The unimaginable scene screams for answers: twenty children and six adults lying murdered in an elementary school.
The National Rifle Association demands one solution: Place an armed guard at every American school. Cost: $6.7 billion.
A strong liberal movement demands another solution: Outlaw assault weapons. Cost: A dramatic expansion in government power.
We’ve seen it all too often: A massacre takes place; politicians project indignation; they enact new laws—and little really changes. Last year 32,000 Americans died in front of the barrel of a gun. A little more than half were suicides. Tens of thousands more were shot, but lived.
Many Americans shout for more guns. Many Americans shout for fewer. And a lot of us are looking at this and realizing that the problem is so, so much deeper.
There is a real, practical solution to gun violence—to all violence—but we continue to ignore it while we bicker over this weapons-ban debate.
If America really wants to keep our children—all of them—safe from harm, we need a totally different debate. If we are honest with ourselves, we should realize that the cause of violence goes far deeper than whether people should be able to own guns, or what types of guns those should be.
The real debate shouldn’t be how many bullets we put into a clip—but what we put into our minds. Has anybody noticed our violent entertainment culture? How is there even a market for horror movies? Texas Chainsaw Massacre 3d debuted at number one at the box office in January! It displaced Django Unchained and The Hobbit—two other incredibly violent movies. Why do millions of us want to experience the horror of a person being savaged by a chainsaw in 3d Technicolor and thx sound? Can we have that conversation? Can we talk about the popularity of blood-and-gore-filled video games that millions of children and teenagers play? A youth, or an adult, cannot immerse his mind in this nightmarish filth without being affected. Where is the public outcry and political rage over our violent entertainment industry? Where is that debate?

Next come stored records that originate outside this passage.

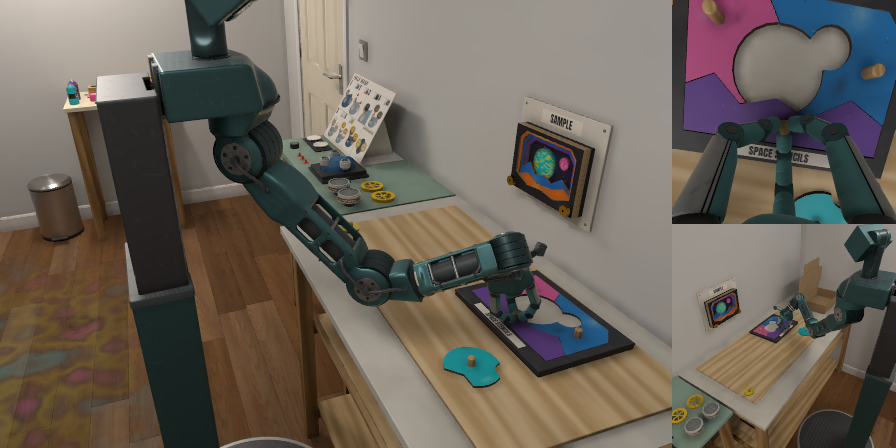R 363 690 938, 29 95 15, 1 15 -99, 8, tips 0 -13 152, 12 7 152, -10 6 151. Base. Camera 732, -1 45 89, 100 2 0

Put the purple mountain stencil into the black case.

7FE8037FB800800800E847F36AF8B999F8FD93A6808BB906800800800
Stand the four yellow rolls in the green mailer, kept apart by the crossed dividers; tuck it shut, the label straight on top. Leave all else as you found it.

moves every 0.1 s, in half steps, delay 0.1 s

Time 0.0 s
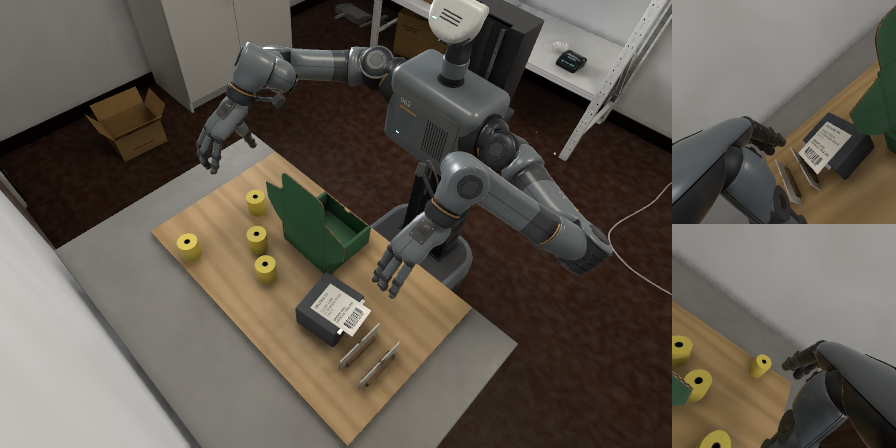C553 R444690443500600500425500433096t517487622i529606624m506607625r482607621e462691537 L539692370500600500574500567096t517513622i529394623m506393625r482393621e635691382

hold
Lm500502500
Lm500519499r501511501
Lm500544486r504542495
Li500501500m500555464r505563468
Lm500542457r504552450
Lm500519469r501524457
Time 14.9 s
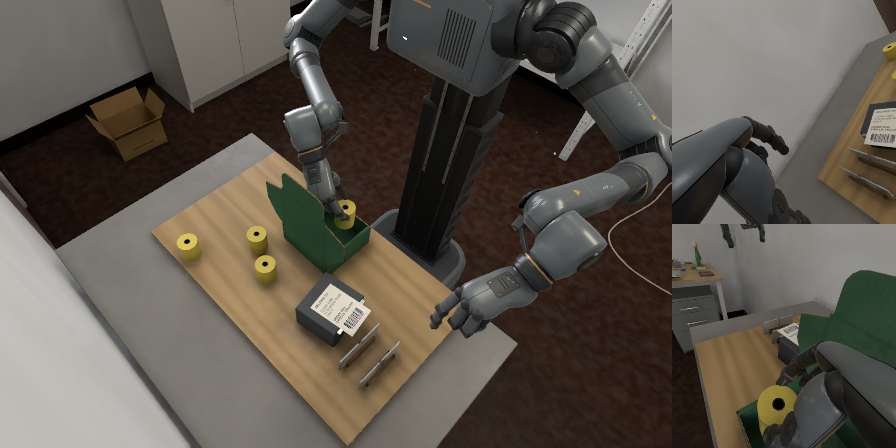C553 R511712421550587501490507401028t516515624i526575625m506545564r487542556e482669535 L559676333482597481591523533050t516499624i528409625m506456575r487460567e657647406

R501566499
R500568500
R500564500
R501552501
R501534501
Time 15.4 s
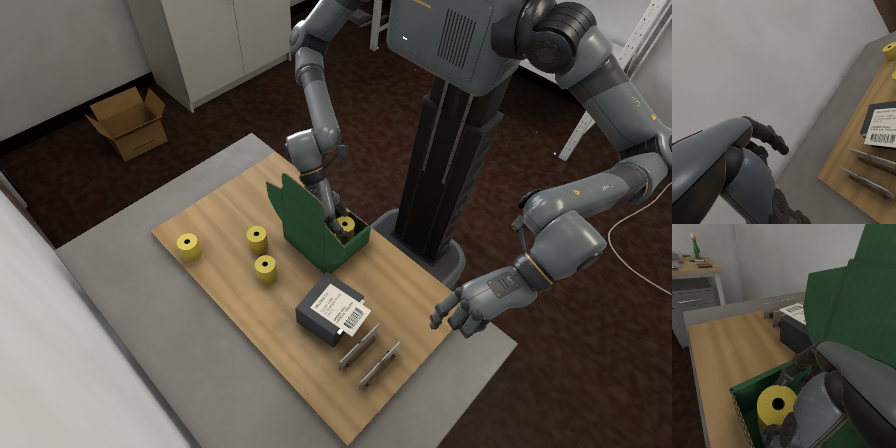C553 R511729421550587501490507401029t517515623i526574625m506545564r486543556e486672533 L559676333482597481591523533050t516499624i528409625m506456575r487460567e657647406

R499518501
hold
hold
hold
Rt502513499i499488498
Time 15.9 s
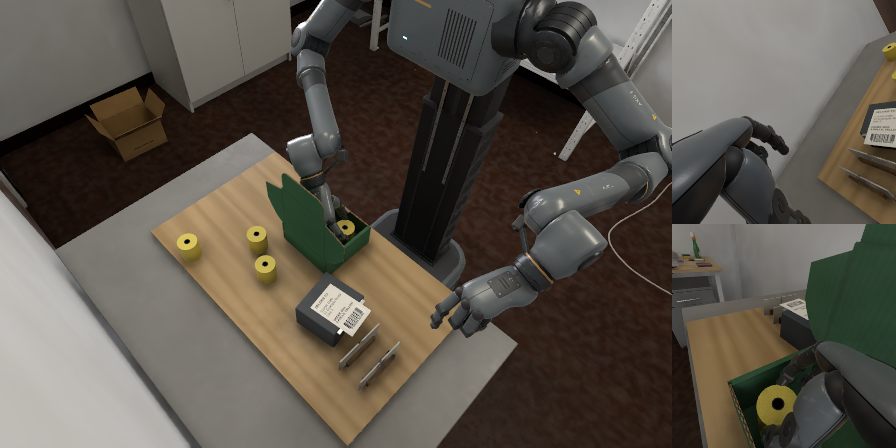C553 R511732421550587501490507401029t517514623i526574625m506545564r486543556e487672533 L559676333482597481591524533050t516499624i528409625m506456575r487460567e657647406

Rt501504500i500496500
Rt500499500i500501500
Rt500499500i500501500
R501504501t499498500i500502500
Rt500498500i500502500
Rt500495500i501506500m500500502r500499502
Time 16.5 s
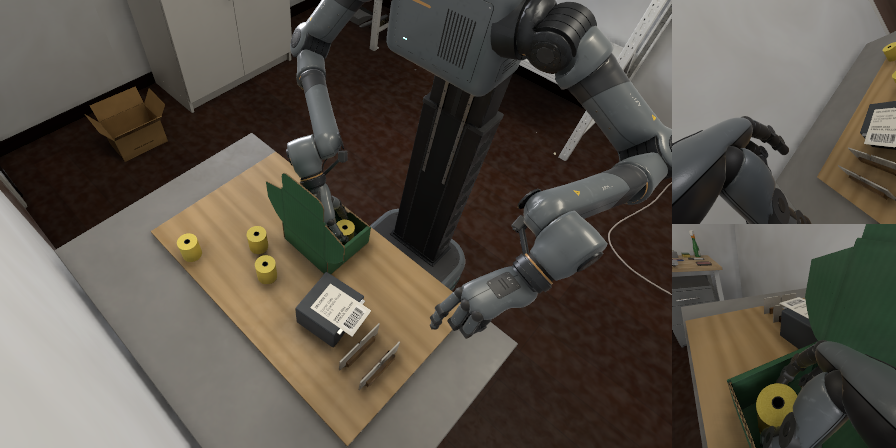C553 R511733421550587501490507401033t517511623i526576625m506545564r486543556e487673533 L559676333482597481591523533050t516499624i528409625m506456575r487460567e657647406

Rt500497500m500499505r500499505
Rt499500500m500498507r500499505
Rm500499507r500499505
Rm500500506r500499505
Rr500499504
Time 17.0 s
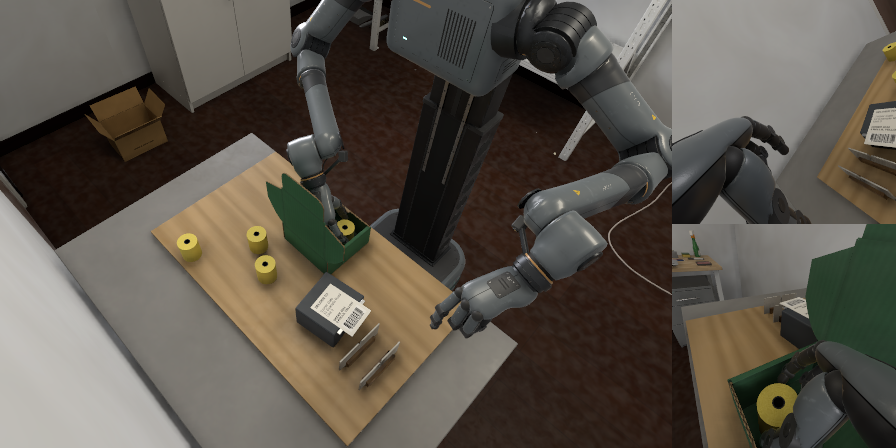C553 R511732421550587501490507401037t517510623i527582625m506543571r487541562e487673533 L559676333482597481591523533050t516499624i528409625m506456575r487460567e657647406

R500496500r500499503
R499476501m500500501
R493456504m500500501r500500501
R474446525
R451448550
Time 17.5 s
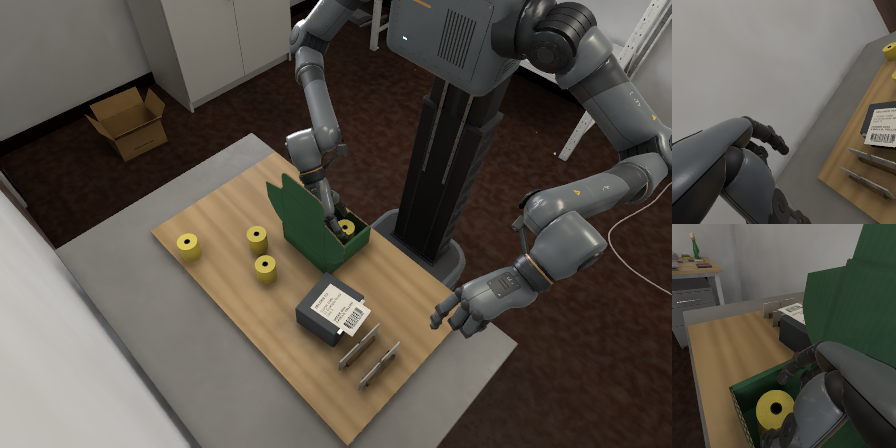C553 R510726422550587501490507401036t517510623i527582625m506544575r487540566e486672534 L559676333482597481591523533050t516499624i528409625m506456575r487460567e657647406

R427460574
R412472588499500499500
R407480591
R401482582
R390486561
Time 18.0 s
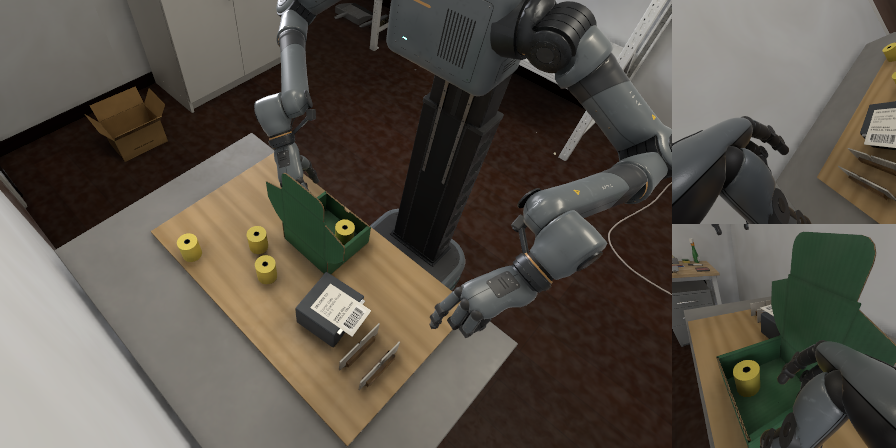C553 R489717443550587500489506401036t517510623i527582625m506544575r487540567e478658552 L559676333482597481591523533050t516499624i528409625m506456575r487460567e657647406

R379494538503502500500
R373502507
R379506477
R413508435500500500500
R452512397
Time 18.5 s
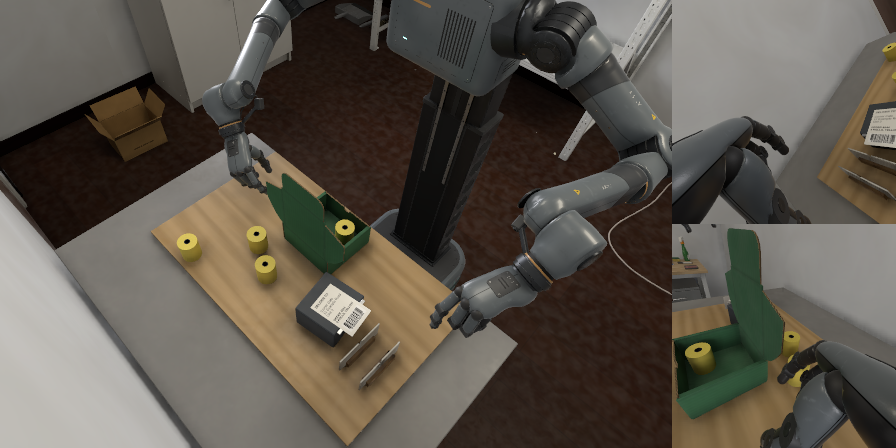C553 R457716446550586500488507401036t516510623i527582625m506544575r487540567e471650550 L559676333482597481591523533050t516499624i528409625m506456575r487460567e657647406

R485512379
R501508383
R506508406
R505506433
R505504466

And why are we ignoring the mental health/psychosis drug debate? So many killers are on prescription drugs. Sandy Hook butcher Adam Lanza was receiving treatment and taking medication for mental health problems. The Aurora, Colorado, killer was seeing a psychiatrist and took Vicodin before he went on his killing spree. Columbine mass-murderer Eric Harris was taking anti-depressant Luvox. The Virginia Tech murderer’s personal possessions included prescription medication for the treatment of psychological problems.
More than one in 10 Americans take anti-depressants. Almost 4 percent of adolescents take these medications. Abilify and Seroquel, two powerful antipsychotics, are the fifth and sixth best-selling prescription drugs in the United States. These are horribly high and condemning numbers. Numerous mental health experts believe that mood-altering drugs are likely a significant factor in school shootings and other gun violence, yet America’s leaders hardly raise an outcry. Why aren’t we discussing whether this drug-injection style of treatment is a failed system? Why aren’t we asking why so many people need mental treatment in the first place?
The biggest scandal of all this, though, is America’s culture of broken families. According to a 1991 study, more than seven in ten prisoners come from broken families. Many others grew up in dysfunctional homes. Today, 40 percent of all American infants are born to single parents. America’s violent cities contain far higher single parenthood rates. In Detroit, 70 percent of all births are to single parents. More Americans were killed in Detroit last year than in Afghanistan.
Do we truly want to do everything we can to give all children of this country the chance they deserve to live out their lives in happiness and with purpose? Then instead of putting an armed guard in every school, let’s work toward ensuring there’s a strong father in every home. Instead of accepting occasional massacres as the price we pay for the luxury of easy divorces and other “freedoms,” let’s demand selfless fathers and mothers as the price for lasting families and safe schools. Instead of focusing on the aftermaths, let’s confront the causes.
The real issue we need to address isn’t gun control, it is character control. The truth is that we need to fix our depraved culture—and there is only one way to do that. America needs to turn to God in deep repentance, and that repentance requiresactual change!
But don’t expect any politician to tell you that. Instead, America will keep doing what it is doing, and keep getting what it is getting: more political task forces on gun violence, another political gunfight, and sadly, more school shootings.
If we really want to keep our children safe from harm, America needs to take a long look in the mirror. It needs to end its collective fetish of constantly making new laws and regulations, and instead actually start keeping the higher laws that mankind was given from the beginning. If we are really honest with ourselves, if we really care about stopping the next Sandy Hook, we have to admit that this is the only way guaranteed to prevent more school shootings. And it is the only way to bring real, lasting, hope-filled change to America.